Eyewitness: The cracks in Juarez’s Base Line

15 May 2011

In the midst of Mexico’s ongoing drug war, Stephen Eisenhammer reports from Ciudad Juarez

In the desert beyond the limits of the most dangerous city in the Americas, lies a grey concrete block. Like a stray Lego piece that did not fit into a child’s game, the Shelter for the Mentally Handicapped sits away from Ciudad Juarez, ignored. From here you can sometimes see for miles, and occasionally nowhere at all. It depends on where the wind is coming from. The wind draws up the dust, hazing the horizon and filling your hair, mouth and nostrils with dirt.

As we drive out to the shelter through the quiet Sunday streets of Ciudad Juarez, we pass by several scrap yards. Battered, wheel-less cars are stacked up four or five at a time. The cars are stripped and the parts sold on, Pastor Galvan tells me. Only when we have driven on, past these piles of saleable waste, do we reach the asylum. 

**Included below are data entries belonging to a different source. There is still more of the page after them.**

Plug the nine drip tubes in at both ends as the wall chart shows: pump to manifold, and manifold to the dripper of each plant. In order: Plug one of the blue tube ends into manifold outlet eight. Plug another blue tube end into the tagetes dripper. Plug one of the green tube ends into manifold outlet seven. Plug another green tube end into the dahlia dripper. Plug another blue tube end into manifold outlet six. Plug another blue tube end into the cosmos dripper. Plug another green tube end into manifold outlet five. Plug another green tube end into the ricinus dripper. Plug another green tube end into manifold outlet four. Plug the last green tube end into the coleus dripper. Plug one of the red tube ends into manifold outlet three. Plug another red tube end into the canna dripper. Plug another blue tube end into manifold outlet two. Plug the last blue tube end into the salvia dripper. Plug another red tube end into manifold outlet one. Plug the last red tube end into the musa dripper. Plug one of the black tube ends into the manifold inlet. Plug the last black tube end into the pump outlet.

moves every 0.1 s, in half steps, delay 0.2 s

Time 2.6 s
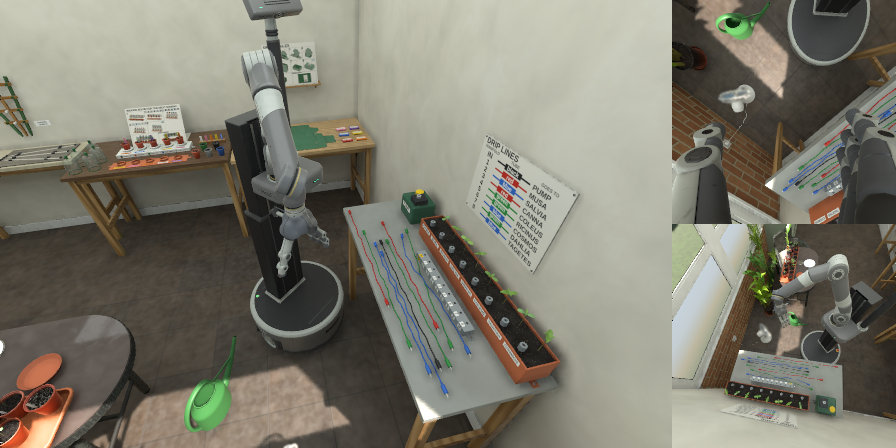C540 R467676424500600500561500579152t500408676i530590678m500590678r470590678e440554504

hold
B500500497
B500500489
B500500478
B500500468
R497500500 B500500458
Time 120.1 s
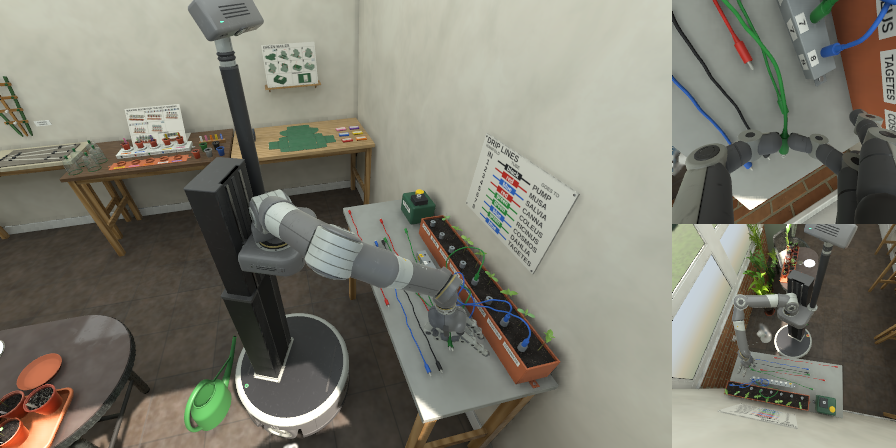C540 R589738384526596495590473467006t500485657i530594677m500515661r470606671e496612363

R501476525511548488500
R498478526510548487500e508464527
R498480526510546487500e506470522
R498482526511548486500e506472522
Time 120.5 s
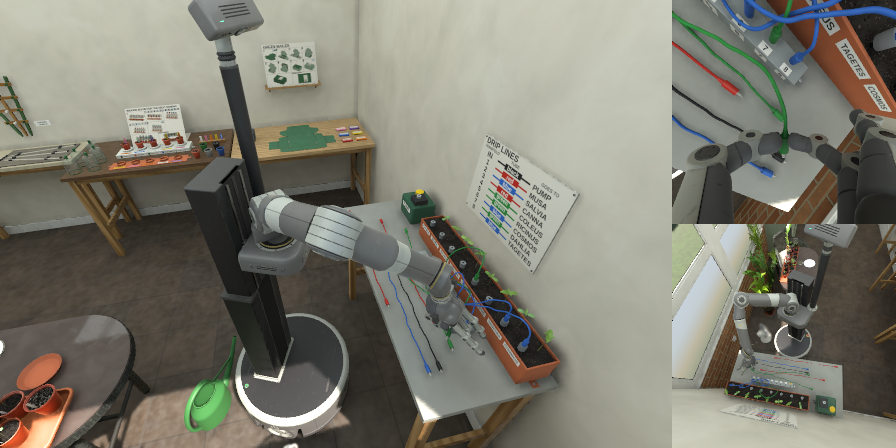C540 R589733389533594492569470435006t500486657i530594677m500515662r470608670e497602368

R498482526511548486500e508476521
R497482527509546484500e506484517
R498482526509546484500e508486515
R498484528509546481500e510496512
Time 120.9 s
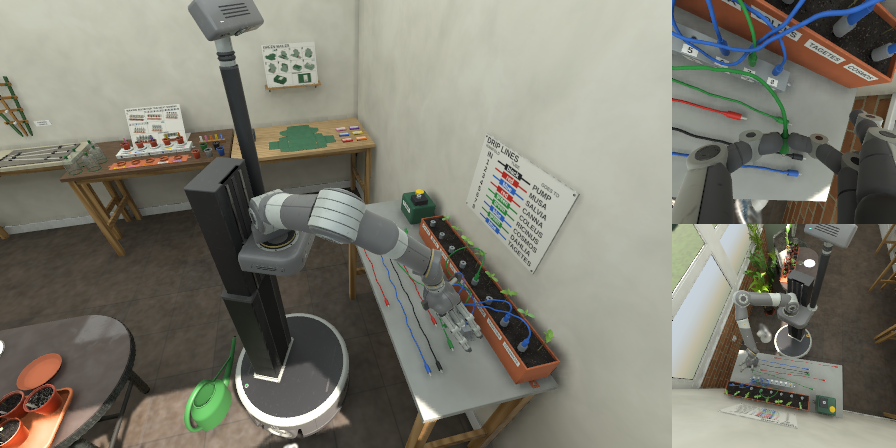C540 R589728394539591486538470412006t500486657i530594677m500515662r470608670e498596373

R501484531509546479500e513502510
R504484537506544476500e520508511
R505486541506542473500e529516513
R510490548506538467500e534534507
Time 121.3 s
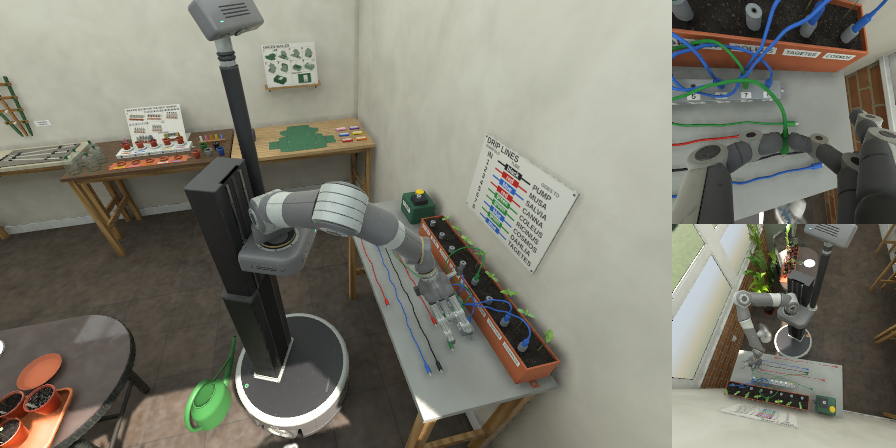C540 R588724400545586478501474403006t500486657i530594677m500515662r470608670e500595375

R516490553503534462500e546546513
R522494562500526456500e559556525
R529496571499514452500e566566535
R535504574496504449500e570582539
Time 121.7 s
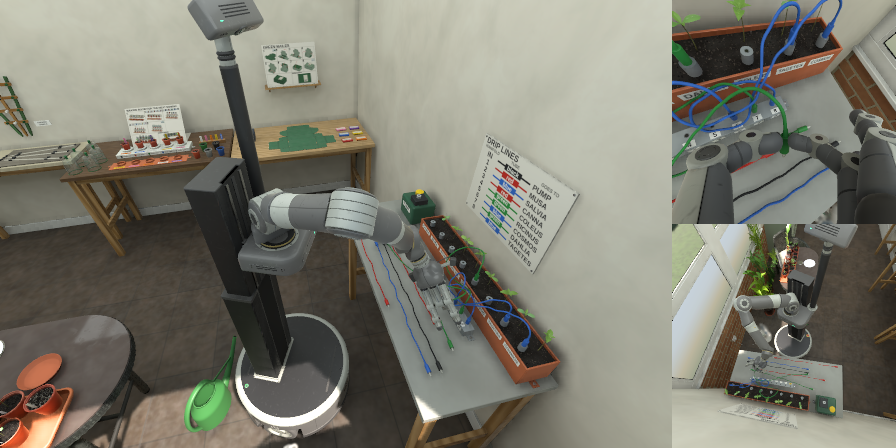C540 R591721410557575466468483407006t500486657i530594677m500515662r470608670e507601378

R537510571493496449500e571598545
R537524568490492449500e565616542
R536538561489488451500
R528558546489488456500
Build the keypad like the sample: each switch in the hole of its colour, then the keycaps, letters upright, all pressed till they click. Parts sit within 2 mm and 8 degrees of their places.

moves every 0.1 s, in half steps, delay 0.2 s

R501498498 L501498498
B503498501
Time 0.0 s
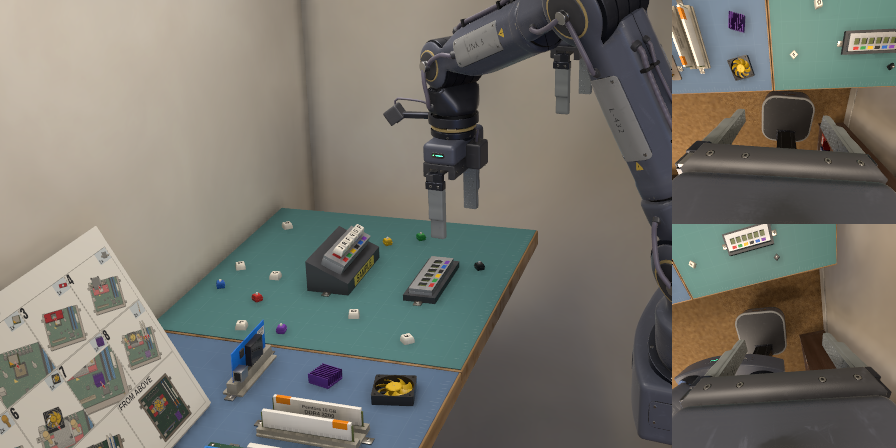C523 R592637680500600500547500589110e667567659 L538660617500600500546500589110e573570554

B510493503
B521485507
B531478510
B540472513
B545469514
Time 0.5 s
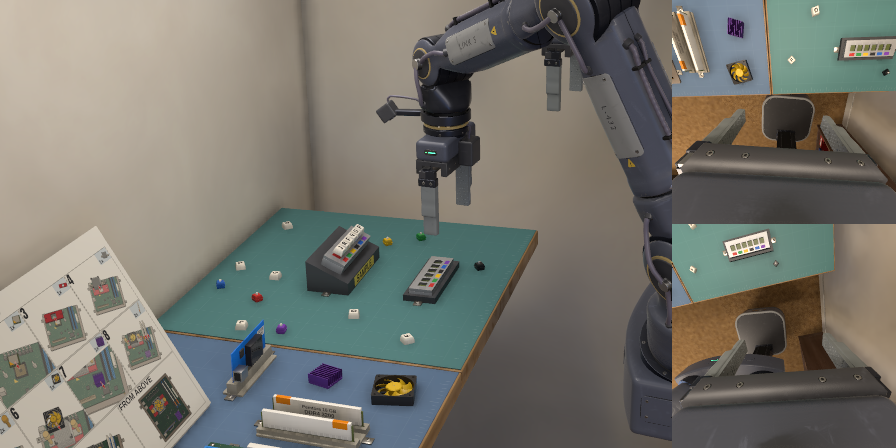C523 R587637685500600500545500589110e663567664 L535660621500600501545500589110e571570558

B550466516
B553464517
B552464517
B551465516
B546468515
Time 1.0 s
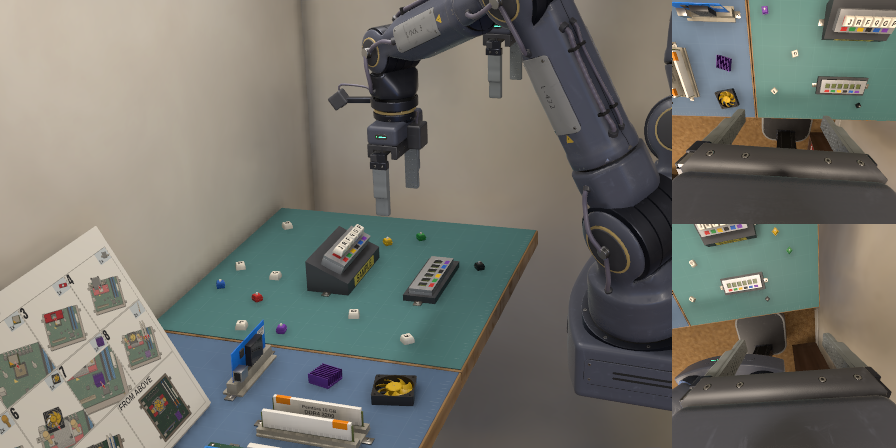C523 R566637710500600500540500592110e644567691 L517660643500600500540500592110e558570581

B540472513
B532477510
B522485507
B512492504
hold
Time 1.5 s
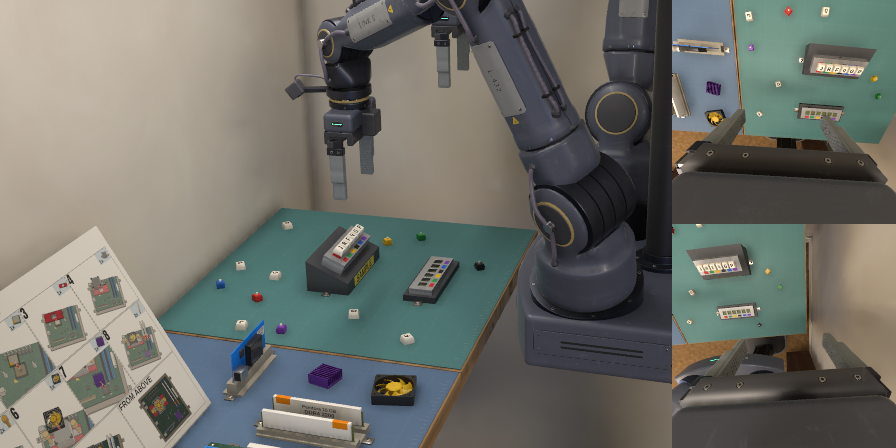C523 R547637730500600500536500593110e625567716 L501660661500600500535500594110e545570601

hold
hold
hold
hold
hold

Jose Antonio Galvan, known simply as El Pastor, has been running his shelter for 15 years. His aim, he tells me – mantra like – is to lead the top psychiatric facility in Mexico. He is far from it, and he knows it. The word asylum is a dated one, now rendered politically incorrect. But El Pastor’s shelter is not a modern facility; nor is it working in a context where the luxury of correctness can be afforded. Asylum is exactly what El Pastor provides. Protection and a little human dignity for those in this city who, if he were not there, would be left on the streets to die. Many still are.

Ciudad Juarez has in the last three years become the statistical centre of an epidemic of drug-related violence that has swept Mexico. 37,000 have been killed in the past three and a half years, putting the national murder toll at around one in every 2,700.

In Juarez it is one in every 150, and counting. In a city where violence, corruption and impunity now hold what is left of the local economy together, there is little space for optimism. However, El Pastor believes. “We will be the top psychiatric facility in Mexico”, he tells me again, smiling and raising his finger in the air. He certainly has no shortage of patients.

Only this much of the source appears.